We Reminisce: Kobe’s 2 Weeks Of 50-Point Destruction In 2007

When Deron Williams scored 57 points on Sunday against Charlotte, it did a couple things: reminded us how bad the Bobcats are, and took us back to 2007.

Only five years past, that season can seem like forever ago. What do you remember from it? Is it San Antonio beating Cleveland for the title in a Finals decried as one of the most unwatchable in history?

Trick question. You shouldn’t remember that, and it’s not what Williams’ huge night — the 27th performance of at least 57 points, by 14 players, since 1985 — spurred the memory of.

No, that season was about two weeks of destruction courtesy of Kobe Bean Bryant. Even given that Bryant had three rings by that time, and thus enormous expectations, it makes the Jeremy Lin fortnight look almost pedestrian. You want March Madness? He delivered.

To summarize the unsummarizable, here’s what Bryant did: From March 16 to March 23, he scored at least 50 in four straight games, including busting the 57-point mark by dropping 65 on Portland and 60 at Memphis six days apart. After each of those outbursts were 50-pointers against Minnesota and New Orleans. Three games after his last 50-pointer against the Hornets, Bryant scored 53 for good measure against Houston on March 30.

Against Portland his fadeaway three iced the win in overtime and got him to 63.

Here’s him going for 60 against the Grizz, where he went 20-of-37 from the field.

Since 1985 — and I’m using that date as a baseline because it’s as far back as basketball-reference.com’s game-log data goes — no one has matched a scoring streak quite like Bryant’s. It goes without saying you need to be efficient to pack in that many points in a game, but Bryant shot no lower than 49 percent in those four games. The most turnovers he had in that stretch was three, while playing at least 44 minutes.
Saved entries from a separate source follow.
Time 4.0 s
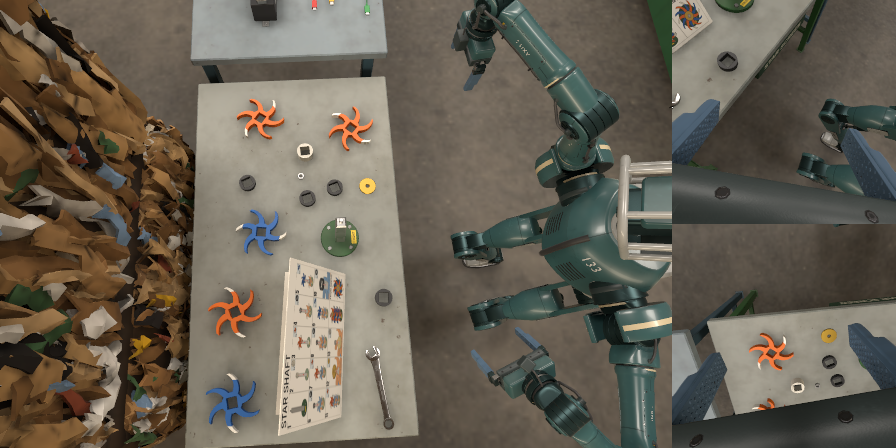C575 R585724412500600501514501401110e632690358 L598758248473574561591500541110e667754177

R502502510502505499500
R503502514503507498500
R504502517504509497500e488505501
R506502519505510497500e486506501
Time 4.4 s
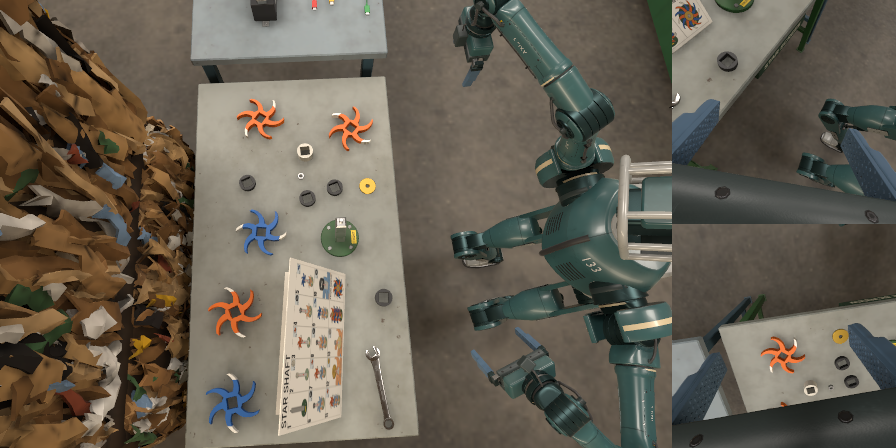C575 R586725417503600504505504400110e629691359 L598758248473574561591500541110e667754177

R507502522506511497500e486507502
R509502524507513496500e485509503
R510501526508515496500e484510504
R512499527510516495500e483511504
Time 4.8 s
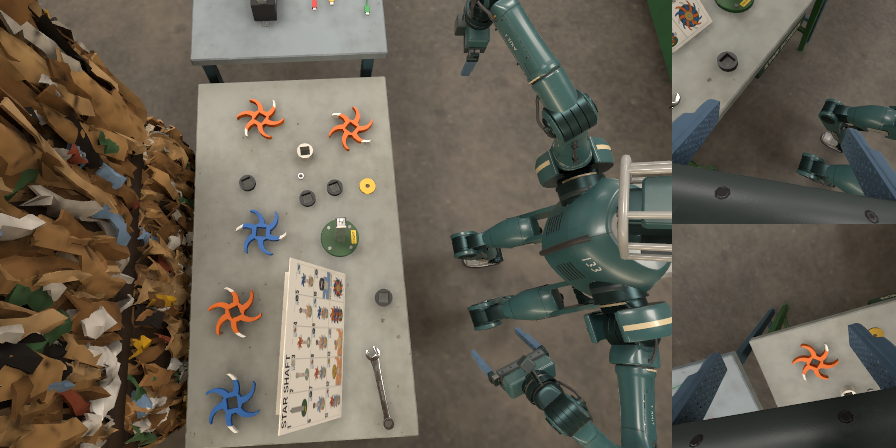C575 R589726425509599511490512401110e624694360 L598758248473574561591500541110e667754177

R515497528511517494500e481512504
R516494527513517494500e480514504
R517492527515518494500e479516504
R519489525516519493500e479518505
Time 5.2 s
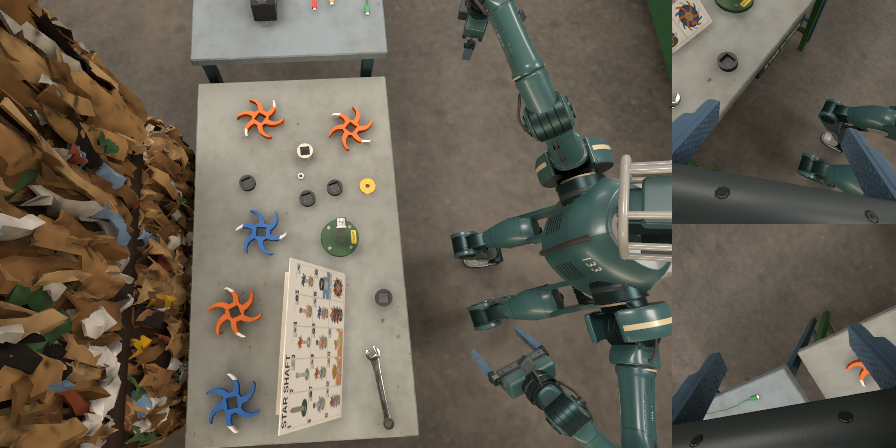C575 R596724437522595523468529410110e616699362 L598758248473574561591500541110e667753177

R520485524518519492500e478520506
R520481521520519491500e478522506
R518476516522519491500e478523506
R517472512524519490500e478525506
It wasn’t chance that Williams scored his milestone game against Charlotte, the team that has the league’s worst point-differential and its fourth-worst opponent field-goal percentage. Even though the Nets’ breakout was the only game of even at least 40 points a player has had against the Charlotte D this year, it seems like it was only a matter of time. It was, however, fortuitous considering their owner, Michael Jordan, has a little perspective on big games himself.

Jordan had three games in a row of 50 in April of 1987, including a 61 in the season’s penultimate game.

Fast forward and you’ve got two more streaks to consider. Antawn Jamison had a two-game streak in 2000 and Allen Iverson had a two-game streak in 2004, too.

Williams plays Miami tonight, and if the All-Star doesn’t go for half a hundred again, it won’t diminish his stature as one of the NBA’s top three point guards currently. It only makes Bryant’s streak even more notable.

Where does Kobe’s streak rate in NBA history among the best scoring runs?